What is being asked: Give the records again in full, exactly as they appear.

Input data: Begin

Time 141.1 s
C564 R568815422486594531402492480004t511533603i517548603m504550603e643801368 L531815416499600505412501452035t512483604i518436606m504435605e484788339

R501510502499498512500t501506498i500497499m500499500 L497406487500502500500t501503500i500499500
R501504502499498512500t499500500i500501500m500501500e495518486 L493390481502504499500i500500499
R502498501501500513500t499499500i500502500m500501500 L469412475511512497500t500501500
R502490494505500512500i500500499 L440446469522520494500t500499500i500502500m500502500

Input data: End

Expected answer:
Time 141.1 s
C564 R568815422486594531402492480004t511533603i517548603m504550603e643801368 L531815416499600505412501452035t512483604i518436606m504435605e484788339

R501510502499498512500t501506498i500497499m500499500 L497406487500502500500t501503500i500499500
R501504502499498512500t499500500i500501500m500501500e495518486 L493390481502504499500i500500499
R502498501501500513500t499499500i500502500m500501500 L469412475511512497500t500501500
R502490494505500512500i500500499 L440446469522520494500t500499500i500502500m500502500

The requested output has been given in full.